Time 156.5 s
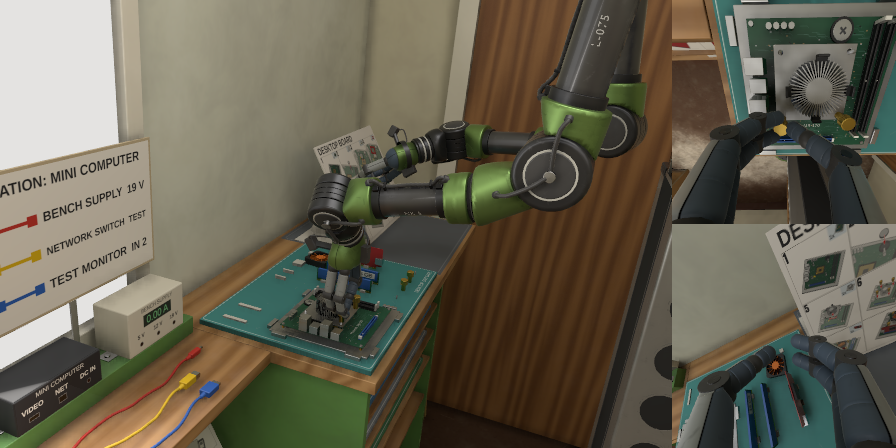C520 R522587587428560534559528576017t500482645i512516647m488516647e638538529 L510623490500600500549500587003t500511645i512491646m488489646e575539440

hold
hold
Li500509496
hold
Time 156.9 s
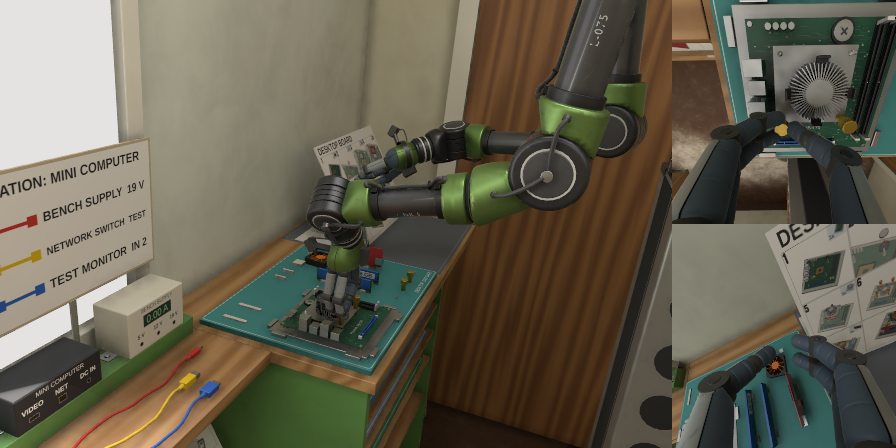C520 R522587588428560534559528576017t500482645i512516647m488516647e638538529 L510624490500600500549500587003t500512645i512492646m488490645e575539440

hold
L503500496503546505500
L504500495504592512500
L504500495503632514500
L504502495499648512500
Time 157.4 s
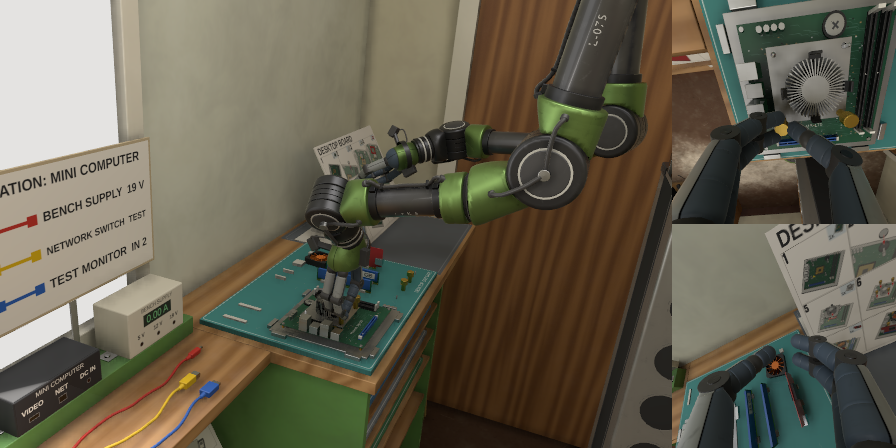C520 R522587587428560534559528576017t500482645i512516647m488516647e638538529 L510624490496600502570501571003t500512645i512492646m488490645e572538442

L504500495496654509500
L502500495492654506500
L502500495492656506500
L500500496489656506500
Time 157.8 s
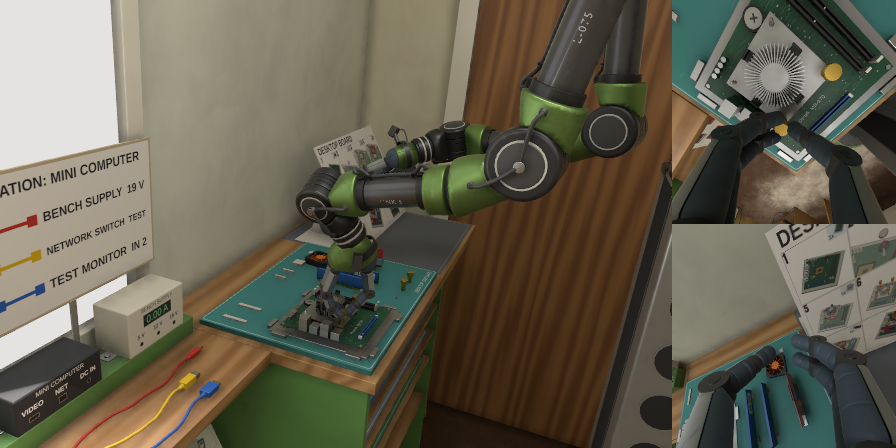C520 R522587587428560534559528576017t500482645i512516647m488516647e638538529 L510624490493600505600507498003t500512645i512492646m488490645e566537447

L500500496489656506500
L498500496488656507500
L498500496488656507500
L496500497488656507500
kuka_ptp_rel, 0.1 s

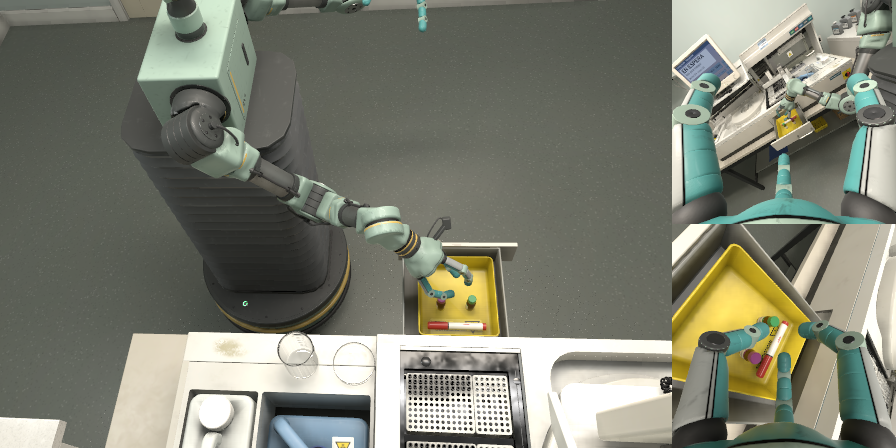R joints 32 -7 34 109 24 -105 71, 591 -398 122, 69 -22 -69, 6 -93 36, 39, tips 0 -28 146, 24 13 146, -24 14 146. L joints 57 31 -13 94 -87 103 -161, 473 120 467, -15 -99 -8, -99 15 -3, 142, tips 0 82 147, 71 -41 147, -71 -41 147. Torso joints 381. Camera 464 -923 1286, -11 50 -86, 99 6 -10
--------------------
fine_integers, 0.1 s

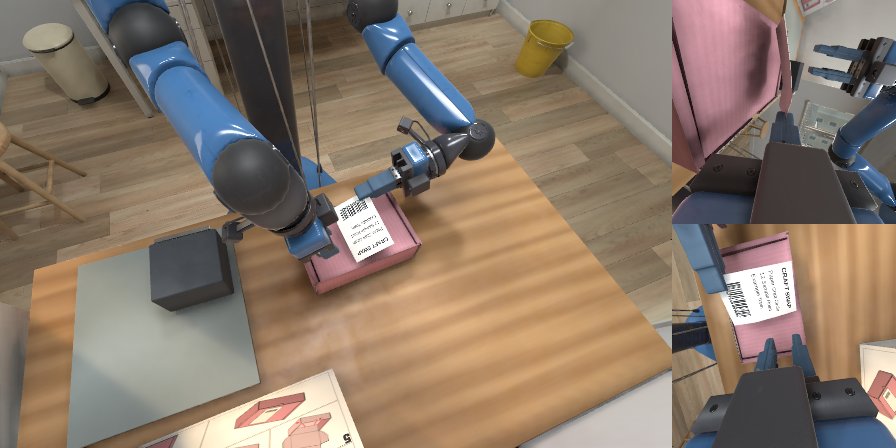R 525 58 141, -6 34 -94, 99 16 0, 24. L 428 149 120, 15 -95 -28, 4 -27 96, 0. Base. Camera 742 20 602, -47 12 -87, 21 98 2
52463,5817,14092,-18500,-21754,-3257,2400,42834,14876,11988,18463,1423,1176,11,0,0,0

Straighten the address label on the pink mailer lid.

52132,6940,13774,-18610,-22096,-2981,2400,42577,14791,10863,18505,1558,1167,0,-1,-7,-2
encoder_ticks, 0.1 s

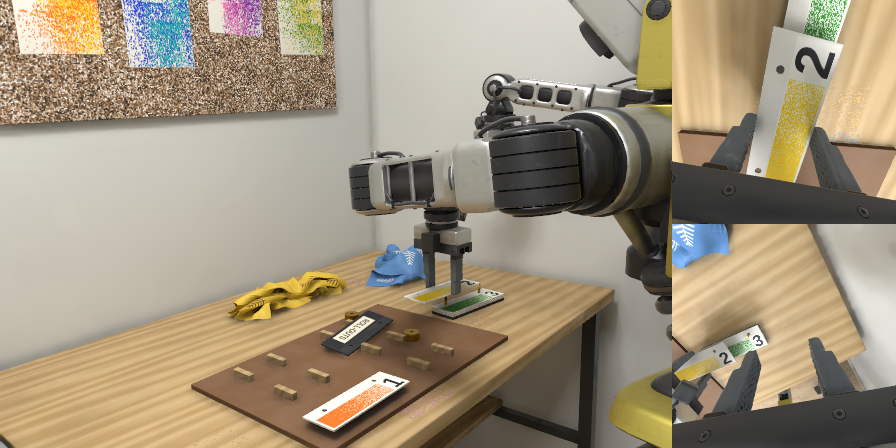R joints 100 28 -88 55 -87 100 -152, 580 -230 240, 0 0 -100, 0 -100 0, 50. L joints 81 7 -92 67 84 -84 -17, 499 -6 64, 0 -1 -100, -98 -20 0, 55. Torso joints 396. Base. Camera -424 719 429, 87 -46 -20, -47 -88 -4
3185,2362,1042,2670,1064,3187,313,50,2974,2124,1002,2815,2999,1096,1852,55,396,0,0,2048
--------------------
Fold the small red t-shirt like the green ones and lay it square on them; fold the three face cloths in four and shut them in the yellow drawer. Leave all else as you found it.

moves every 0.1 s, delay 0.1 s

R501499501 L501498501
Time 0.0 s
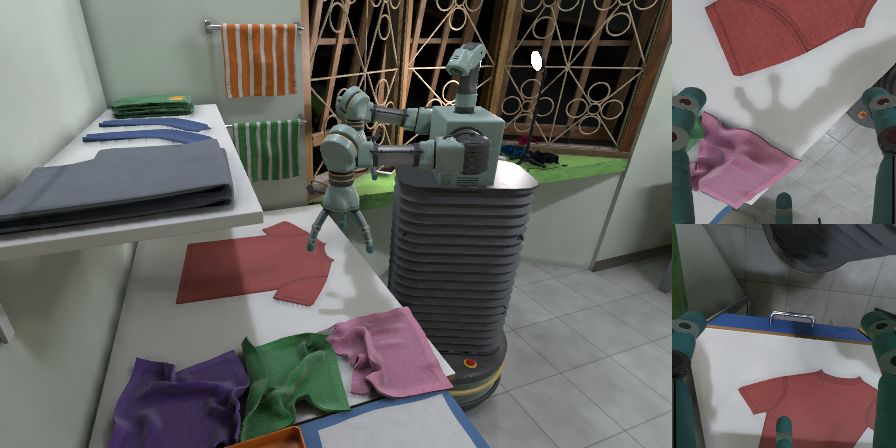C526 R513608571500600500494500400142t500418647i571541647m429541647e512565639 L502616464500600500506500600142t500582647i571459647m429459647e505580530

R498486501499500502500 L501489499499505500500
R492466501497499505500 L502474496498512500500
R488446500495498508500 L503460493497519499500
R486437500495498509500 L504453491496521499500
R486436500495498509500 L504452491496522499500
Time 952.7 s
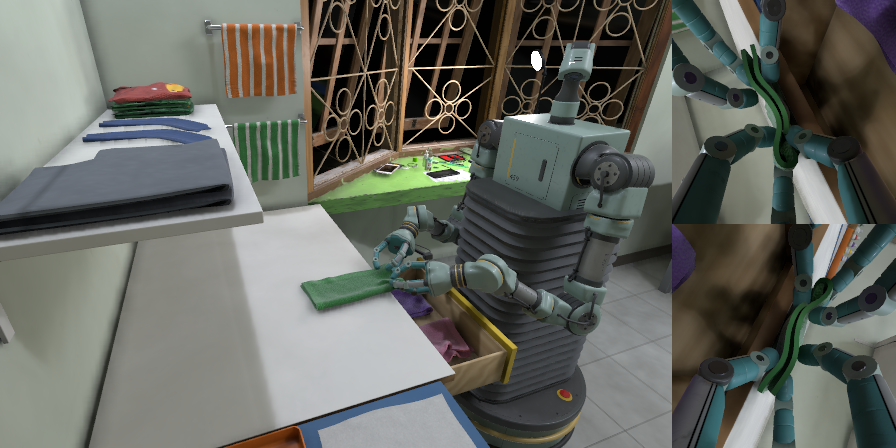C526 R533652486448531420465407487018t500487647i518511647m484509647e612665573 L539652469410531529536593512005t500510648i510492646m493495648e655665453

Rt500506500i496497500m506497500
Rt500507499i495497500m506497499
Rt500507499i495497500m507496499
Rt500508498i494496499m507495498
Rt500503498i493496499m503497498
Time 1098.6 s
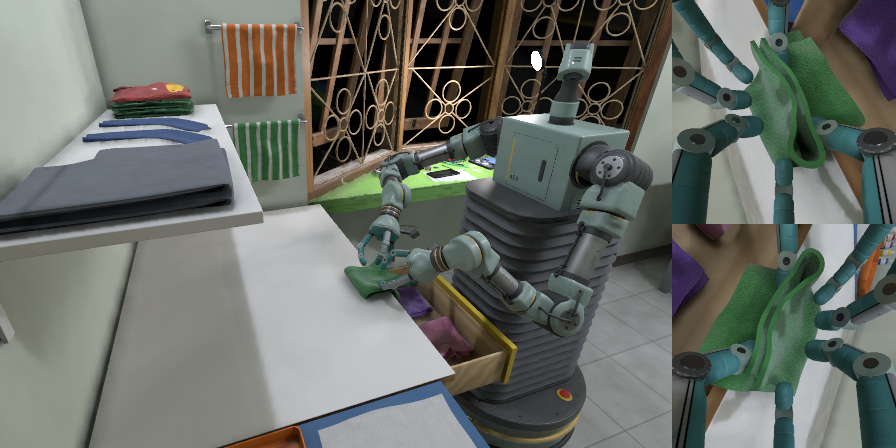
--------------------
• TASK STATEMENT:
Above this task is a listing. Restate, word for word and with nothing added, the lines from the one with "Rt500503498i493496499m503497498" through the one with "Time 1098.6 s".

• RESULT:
Rt500503498i493496499m503497498
Time 1098.6 s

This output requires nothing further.